86 In O’Reilly -v- The Law Society of NSW [1988] NSWLST 2 it was observed that the appellant had lied to, and deceived, the Law Society and the Statutory Committee. In his reasons, Clarke JA, said:
87 There are many judicial statements to the effect that a solicitor has a duty of complete candour to his/her clients, to the body lawfully investigating any professional misconduct or unsatisfactory professional conduct, to the ADT and to the Court. This arises from the fact that he/she belongs to an honourable profession to adopt the words of Clarke JA, above.

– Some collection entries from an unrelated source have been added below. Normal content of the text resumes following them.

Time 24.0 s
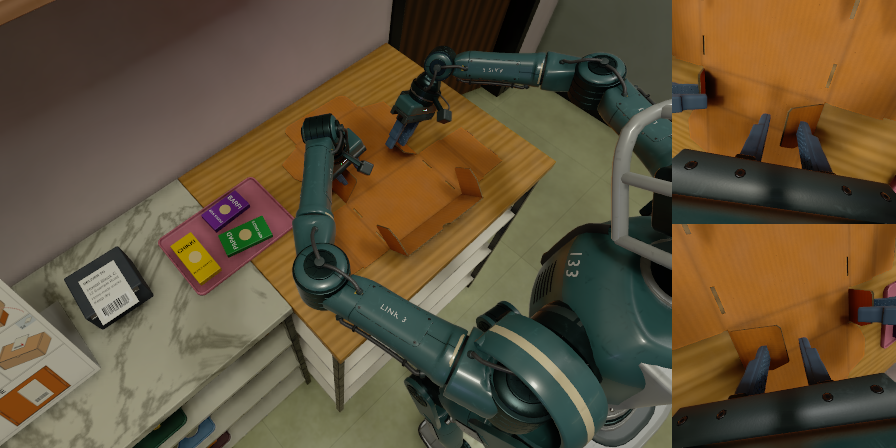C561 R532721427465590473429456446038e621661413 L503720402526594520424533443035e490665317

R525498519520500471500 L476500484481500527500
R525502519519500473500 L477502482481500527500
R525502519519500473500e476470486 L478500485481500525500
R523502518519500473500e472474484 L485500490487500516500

"It should be said at once that a finding that a solicitor has deceived a court or tribunal provides compelling evidence of his unfitness to practise. The profession is an honourable one and nothing less than complete honesty and candour in all instances is acceptable. The client should be entitled to rely on the truthfulness of all that he is told. The courts should likewise be entitled to accept without question assertions made by a solicitor. If a solicitor is found to have deliberately lied to a client or to the court then he has failed, in a fundamental respect, to adhere to the required standards. (See Law Society of New South Wales v Veron 84 WN Pt 1 136; The New South Wales Bar Association v Kalaf NSW Court of Appeal, 11.10.88, unreported; The Law Society of New South Wales v Jones, NSW Court of Appeal, 27.7.78, unreported; Kotowicz v Law Society of New South Wales, NSW Court of Appeal, 7.8.87, unreported.) But care must be taken in reaching a conclusion that the solicitor has lied or deceived the tribunal. In particular there is a need to distinguish carefully between cases in which the evidence of a solicitor is not accepted and those in which there is an affirmative finding that he has deliberately lied or sought to mislead the tribunal. It goes without saying that a tribunal needs to be satisfied to that degree of persuasion which is necessary to satisfy the Briginshaw test before it can properly make a finding that a solicitor has lied or deliberately deceived the tribunal."

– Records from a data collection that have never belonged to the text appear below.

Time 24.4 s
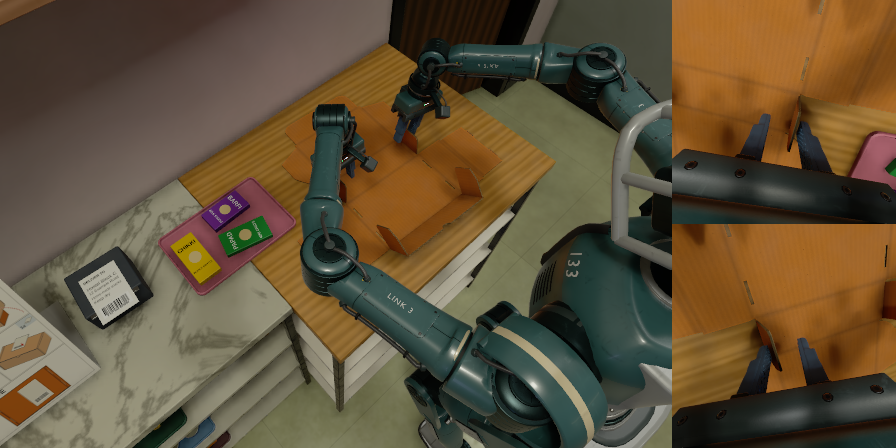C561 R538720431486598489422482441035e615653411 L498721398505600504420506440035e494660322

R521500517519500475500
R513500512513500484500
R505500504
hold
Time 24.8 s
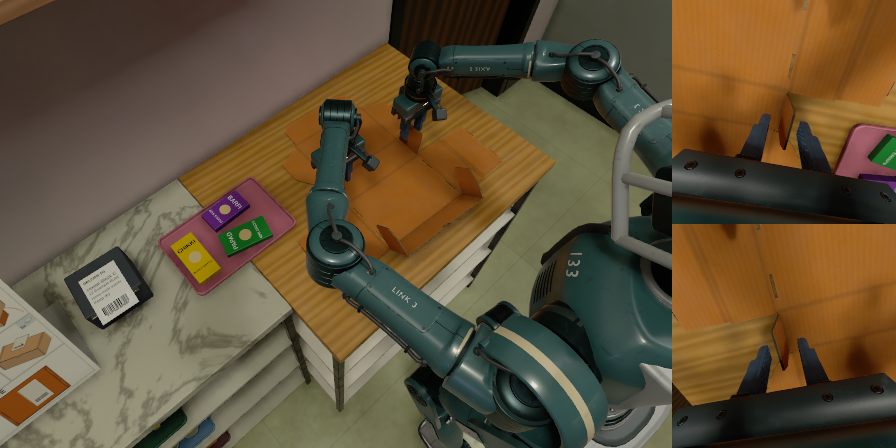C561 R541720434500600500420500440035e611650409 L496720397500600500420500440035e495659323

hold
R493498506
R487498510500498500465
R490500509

88 Ground (e) Attempted to mislead the Law Society, is proved to our comfortable satisfaction.
89 It is not necessary to consider whether any one of the grounds proved against the Solicitor would of itself have justified the removal of his name from the roll of legal practitioners. It might have been argued that any one, or even more, of the proven grounds could have been dealt with by a less severe order than the one we make. But, the grounds proved establish that the departure from proper professional conduct, manifested by those grounds considered together, is such that no other course is open to the Tribunal but to order that the Solicitor’s name be removed from the roll. This conclusion has not been influenced by the fact that the Solicitor does not oppose an order that his name be removed from the roll of legal practitioners.
90 We note that he does not consent to an order for costs.
91 We make the following orders:
1. That the Solicitor’s name be removed from the roll of legal practitioners.
2. That the Solicitor pay the Council’s costs of and incidental to these proceedings as assessed under Division 6 part 11 of the Legal Profession Act, 1987.